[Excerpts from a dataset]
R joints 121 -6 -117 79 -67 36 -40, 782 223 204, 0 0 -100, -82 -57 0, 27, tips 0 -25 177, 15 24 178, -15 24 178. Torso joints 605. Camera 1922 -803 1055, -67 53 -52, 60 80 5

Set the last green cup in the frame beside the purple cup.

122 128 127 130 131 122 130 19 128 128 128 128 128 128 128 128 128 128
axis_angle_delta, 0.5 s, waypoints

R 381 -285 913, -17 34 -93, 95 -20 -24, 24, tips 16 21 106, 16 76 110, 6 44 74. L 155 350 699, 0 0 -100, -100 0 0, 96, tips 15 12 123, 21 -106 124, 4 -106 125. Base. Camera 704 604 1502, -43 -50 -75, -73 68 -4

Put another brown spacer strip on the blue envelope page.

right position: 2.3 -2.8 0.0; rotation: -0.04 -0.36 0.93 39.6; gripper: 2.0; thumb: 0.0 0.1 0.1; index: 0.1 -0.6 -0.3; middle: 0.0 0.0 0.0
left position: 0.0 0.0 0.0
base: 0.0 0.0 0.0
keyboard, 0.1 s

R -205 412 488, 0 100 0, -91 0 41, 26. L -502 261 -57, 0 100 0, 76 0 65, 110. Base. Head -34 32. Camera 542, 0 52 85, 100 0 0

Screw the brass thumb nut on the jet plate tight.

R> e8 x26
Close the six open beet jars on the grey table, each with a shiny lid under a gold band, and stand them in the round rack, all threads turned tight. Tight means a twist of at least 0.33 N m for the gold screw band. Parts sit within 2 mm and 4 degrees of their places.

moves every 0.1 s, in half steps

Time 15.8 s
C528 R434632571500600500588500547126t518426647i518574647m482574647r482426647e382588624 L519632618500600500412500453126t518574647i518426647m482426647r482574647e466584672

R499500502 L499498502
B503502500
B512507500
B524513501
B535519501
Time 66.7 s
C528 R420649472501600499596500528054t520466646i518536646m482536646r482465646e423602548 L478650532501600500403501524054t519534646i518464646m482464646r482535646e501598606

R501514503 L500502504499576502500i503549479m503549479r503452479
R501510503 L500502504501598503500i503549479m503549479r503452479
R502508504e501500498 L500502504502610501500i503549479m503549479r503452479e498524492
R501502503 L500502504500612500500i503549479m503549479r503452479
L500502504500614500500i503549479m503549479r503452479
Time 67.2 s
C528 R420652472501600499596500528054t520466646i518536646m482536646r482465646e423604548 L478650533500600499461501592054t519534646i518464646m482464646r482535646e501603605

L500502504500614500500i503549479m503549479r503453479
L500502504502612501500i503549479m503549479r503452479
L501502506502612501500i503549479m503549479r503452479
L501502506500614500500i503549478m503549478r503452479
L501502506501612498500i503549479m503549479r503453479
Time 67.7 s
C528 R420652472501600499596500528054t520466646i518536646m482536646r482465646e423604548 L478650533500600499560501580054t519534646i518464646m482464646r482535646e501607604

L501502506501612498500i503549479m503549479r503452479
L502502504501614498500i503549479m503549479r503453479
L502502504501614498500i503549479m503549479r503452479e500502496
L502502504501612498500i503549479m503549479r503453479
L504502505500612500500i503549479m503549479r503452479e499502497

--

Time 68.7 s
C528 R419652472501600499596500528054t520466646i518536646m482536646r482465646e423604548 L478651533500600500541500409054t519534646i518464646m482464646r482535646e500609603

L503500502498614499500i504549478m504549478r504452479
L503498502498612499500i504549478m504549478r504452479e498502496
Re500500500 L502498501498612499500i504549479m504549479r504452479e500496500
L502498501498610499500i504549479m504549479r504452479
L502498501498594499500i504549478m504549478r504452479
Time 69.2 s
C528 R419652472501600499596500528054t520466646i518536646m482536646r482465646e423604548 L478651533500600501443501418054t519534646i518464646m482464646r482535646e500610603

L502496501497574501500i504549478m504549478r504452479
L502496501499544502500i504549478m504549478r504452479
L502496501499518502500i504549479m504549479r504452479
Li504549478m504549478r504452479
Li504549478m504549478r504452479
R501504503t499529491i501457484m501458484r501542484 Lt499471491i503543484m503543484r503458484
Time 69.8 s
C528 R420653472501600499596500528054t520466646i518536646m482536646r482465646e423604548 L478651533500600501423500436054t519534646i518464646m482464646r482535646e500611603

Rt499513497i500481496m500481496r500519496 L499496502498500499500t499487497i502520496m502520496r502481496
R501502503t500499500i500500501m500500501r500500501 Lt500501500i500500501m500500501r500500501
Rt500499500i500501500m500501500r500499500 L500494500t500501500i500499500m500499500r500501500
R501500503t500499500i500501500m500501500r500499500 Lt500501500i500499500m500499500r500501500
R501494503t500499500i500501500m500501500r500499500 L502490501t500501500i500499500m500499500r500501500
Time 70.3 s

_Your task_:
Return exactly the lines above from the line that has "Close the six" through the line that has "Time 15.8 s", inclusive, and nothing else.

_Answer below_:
Close the six open beet jars on the grey table, each with a shiny lid under a gold band, and stand them in the round rack, all threads turned tight. Tight means a twist of at least 0.33 N m for the gold screw band. Parts sit within 2 mm and 4 degrees of their places.

moves every 0.1 s, in half steps

Time 15.8 s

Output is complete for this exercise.